As part of the ongoing work on GPU Process, we’re interested in adding support for reftest fuzzy matching (i.e., allowing a certain amount of tolerance when comparing the generated images).
Our intention is to match the semantics of WPT’s reftests (https://web-platform-tests.org/writing-tests/reftests.html#fuzzy-matching):
<meta name=fuzzy content="maxDifference=15;totalPixels=300">
There are cases where we’ll want to apply these to the tests unconditionally, for example where varying behaviour is expected across ports (such as anti-aliasing differences), and in these cases for WPT tests these annotations should probably be exported upstream.
The current plan, and work is underway to do this, is to support this syntax via parsing the HTML in Python when there is a hash mismatch, which should minimise the performance impact versus always reading this metadata.
However, this doesn’t entirely suffice.
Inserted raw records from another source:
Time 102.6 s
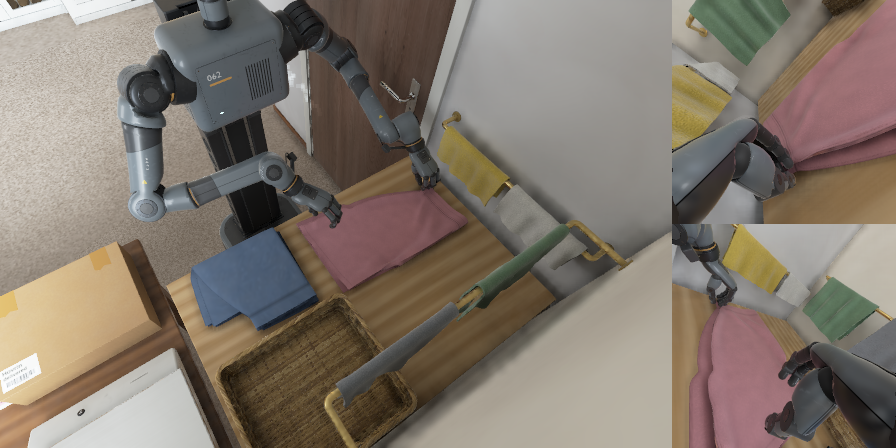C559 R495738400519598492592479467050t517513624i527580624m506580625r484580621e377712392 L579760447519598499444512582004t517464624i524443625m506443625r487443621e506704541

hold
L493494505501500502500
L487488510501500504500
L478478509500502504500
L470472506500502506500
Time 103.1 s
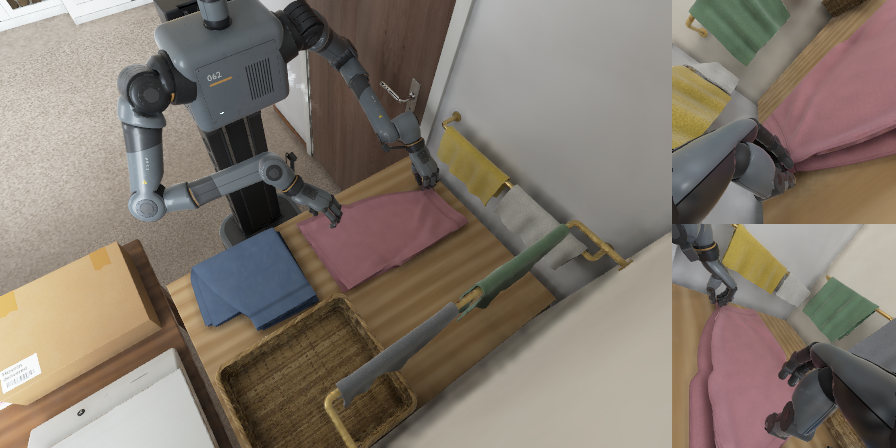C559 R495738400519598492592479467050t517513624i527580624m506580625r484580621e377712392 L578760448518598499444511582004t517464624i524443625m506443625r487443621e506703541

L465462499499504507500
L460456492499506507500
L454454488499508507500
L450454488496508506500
There are cases where we might want to allow more tolerance on one platform or another, or vary based on GPU model or driver. As such, this requires not only platform specific metadata (i.e., similar to that which we have in TestExpectations files today), but also expectations with finer granularity.
Are we sure we really need that? What are examples of tests that do warrant such a mechanism?
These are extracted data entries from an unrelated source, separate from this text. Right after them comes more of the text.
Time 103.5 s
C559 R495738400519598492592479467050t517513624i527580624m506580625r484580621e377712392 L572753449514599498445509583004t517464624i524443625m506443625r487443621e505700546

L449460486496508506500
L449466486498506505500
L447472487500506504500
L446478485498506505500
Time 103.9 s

Generally, we want to keep our testing infrastructure as simple as possible.
One option is to extend the meta content to encode conditional variants, though this doesn’t work for WPT tests (unless we get buy-in to upstream these annotations into the upstream repo, though that might be desirable for the sake of results on wpt.fyi). We would need to be confident that this wouldn’t become unwieldy however; we wouldn’t want to end up with something like (if:port=Apple)maxDifference=1;totalPixels=10,(if:platform=iOS)maxDifference=10;totalPixels=20,(if:port=GTK)maxDifference=10;totalPixels=300.
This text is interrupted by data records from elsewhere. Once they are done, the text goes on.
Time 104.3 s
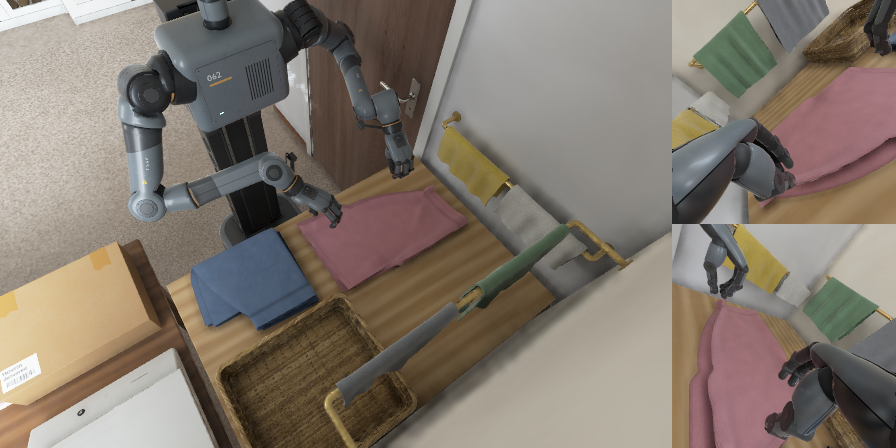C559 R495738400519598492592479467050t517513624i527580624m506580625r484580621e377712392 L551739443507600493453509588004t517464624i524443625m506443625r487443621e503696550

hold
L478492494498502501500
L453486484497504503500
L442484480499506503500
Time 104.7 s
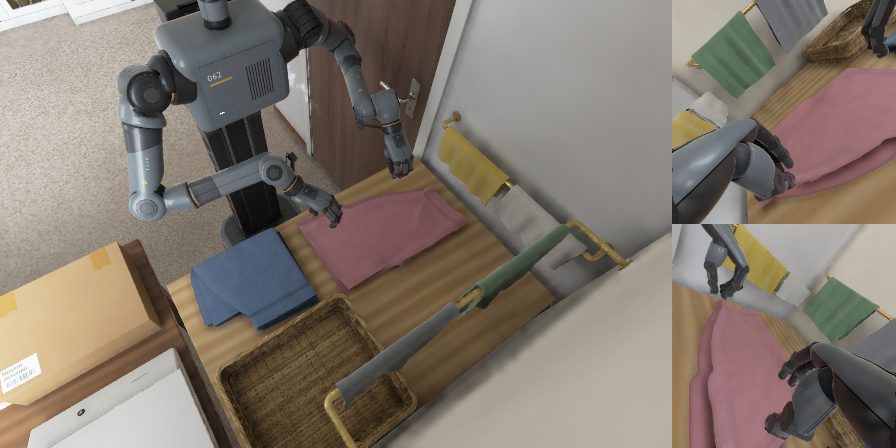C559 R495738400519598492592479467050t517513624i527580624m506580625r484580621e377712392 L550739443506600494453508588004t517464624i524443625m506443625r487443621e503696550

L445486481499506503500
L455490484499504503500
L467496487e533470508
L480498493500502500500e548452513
Another option is to extend TestExpectations to store more specific data (though again this might become unwieldy, as we’re unlikely to add new “platforms” based on every variable we might want to distinguish results on). This also means the metadata is far away from the test itself, and the TestExpectations files would continue to grow even further (and we already have 34k lines of TestExpectations data!). TestExpectations is also a rather horrible file format to modify the parser of.
I'm fine with either of the above options but I don't think we should introduce this kind of micro syntax if we're going with meta.
We should probably specify a platform in a different attribute altogether. e.g.
<meta name="fuzzy" content="platforms=mac-bigsur; maxDifference=15; totalPixels=300">